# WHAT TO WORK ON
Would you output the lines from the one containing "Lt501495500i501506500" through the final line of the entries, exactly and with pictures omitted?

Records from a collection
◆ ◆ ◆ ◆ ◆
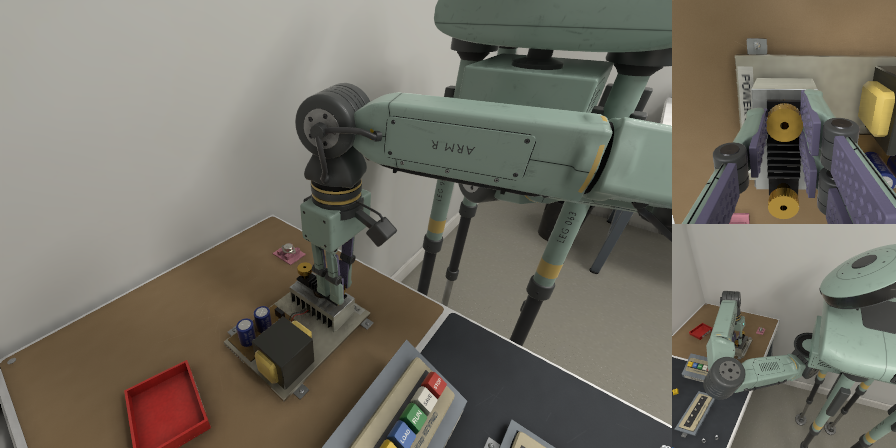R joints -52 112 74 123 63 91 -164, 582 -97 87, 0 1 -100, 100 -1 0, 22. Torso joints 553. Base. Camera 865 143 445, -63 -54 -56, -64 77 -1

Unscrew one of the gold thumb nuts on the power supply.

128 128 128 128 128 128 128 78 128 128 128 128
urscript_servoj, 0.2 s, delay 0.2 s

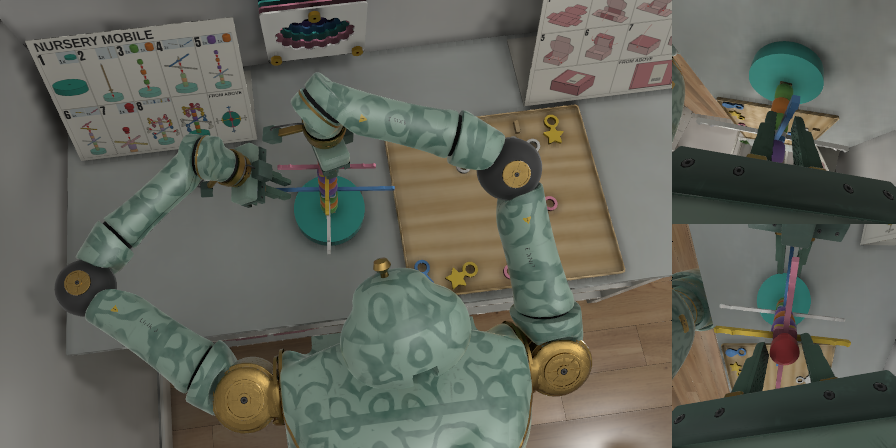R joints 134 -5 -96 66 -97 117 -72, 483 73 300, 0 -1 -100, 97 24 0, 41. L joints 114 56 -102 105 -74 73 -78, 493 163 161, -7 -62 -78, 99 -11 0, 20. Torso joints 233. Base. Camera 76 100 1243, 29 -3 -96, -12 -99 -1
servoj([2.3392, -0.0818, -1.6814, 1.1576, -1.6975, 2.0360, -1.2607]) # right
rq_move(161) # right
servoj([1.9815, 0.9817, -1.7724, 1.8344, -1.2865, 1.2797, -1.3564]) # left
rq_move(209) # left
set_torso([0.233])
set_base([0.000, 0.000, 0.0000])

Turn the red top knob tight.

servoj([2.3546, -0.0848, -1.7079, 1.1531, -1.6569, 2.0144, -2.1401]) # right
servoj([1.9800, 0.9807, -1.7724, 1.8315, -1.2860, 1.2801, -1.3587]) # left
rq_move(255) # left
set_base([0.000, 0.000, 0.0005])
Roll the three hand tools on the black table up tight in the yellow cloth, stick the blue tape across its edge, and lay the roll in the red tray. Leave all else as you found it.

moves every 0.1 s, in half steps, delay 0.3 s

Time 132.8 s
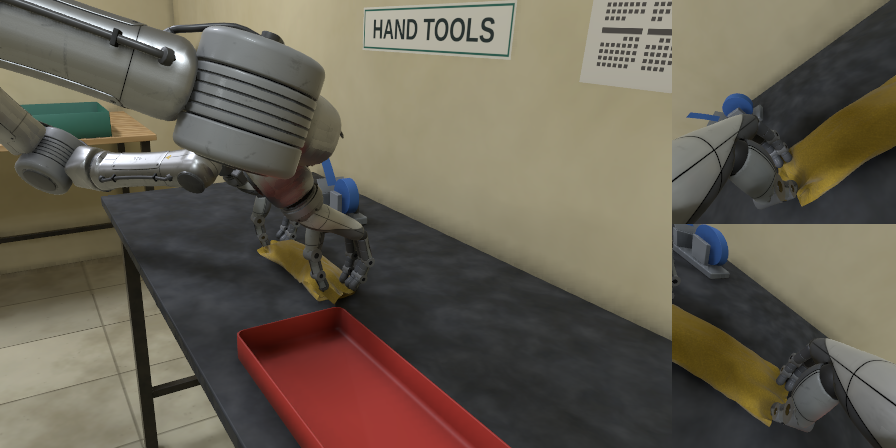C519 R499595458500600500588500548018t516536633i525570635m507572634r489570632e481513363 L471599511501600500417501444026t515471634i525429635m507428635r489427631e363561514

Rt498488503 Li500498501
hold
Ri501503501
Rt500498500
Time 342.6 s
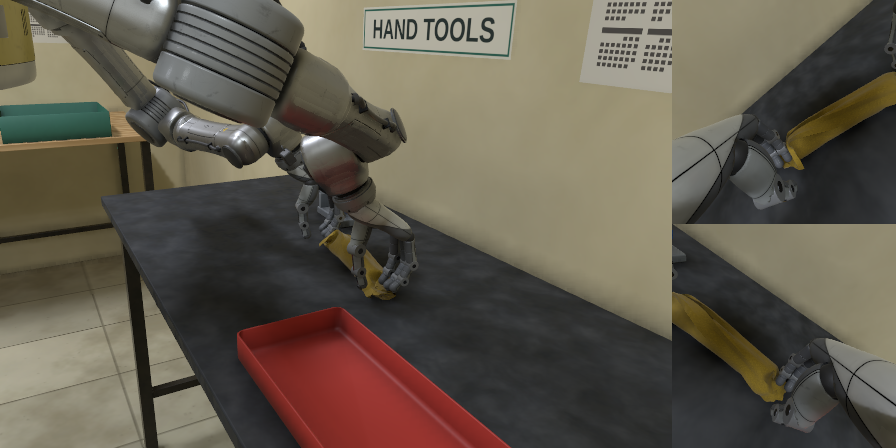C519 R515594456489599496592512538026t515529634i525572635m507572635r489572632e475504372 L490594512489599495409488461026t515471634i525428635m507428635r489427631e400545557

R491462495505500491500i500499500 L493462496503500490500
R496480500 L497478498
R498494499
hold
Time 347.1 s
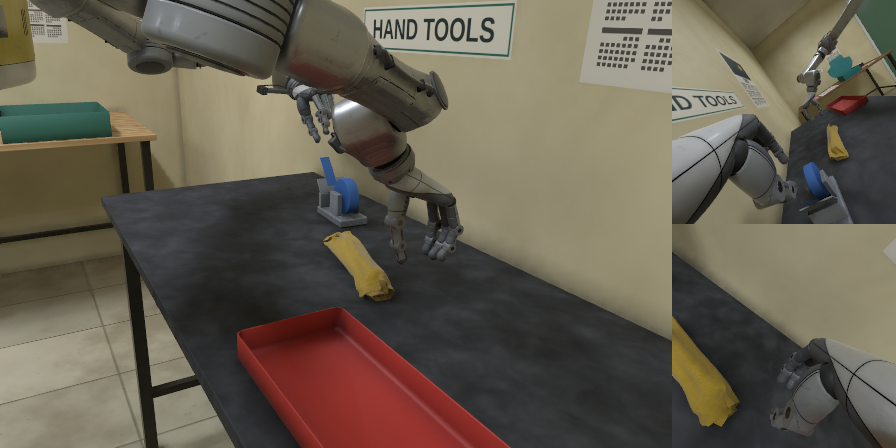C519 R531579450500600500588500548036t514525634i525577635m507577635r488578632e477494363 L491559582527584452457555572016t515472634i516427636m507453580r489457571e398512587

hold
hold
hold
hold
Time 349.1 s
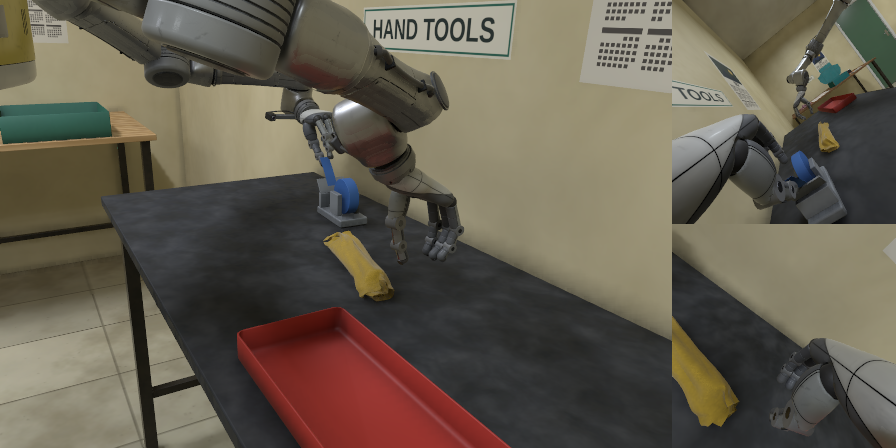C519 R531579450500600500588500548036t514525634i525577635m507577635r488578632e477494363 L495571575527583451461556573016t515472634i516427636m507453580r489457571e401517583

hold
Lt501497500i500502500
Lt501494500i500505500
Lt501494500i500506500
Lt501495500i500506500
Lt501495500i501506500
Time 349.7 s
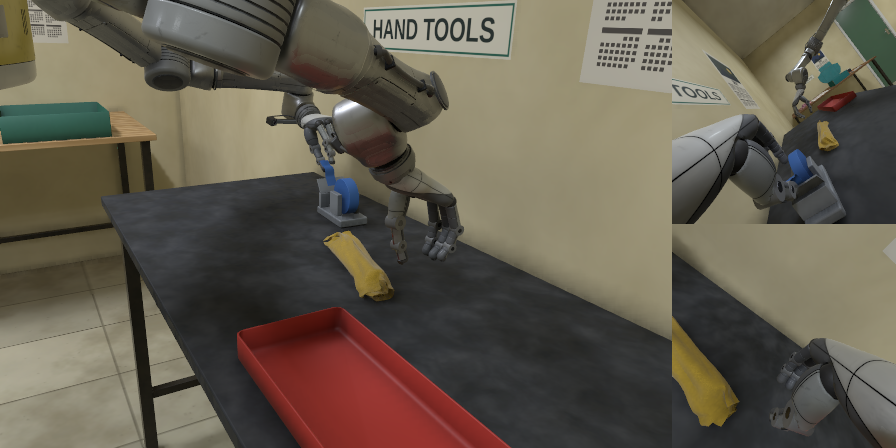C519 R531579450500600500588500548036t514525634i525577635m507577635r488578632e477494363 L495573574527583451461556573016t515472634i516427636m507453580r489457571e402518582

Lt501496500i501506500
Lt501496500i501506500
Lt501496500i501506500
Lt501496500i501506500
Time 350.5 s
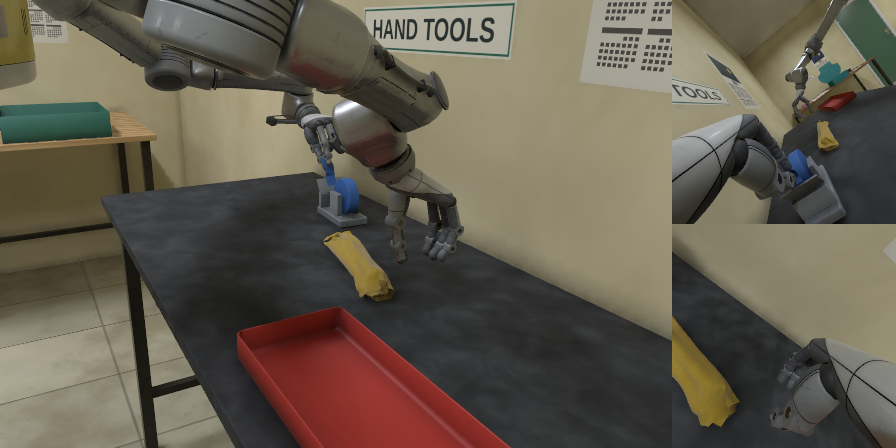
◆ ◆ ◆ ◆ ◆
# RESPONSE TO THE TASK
Lt501495500i501506500
Time 349.7 s
C519 R531579450500600500588500548036t514525634i525577635m507577635r488578632e477494363 L495573574527583451461556573016t515472634i516427636m507453580r489457571e402518582

Lt501496500i501506500
Lt501496500i501506500
Lt501496500i501506500
Lt501496500i501506500
Time 350.5 s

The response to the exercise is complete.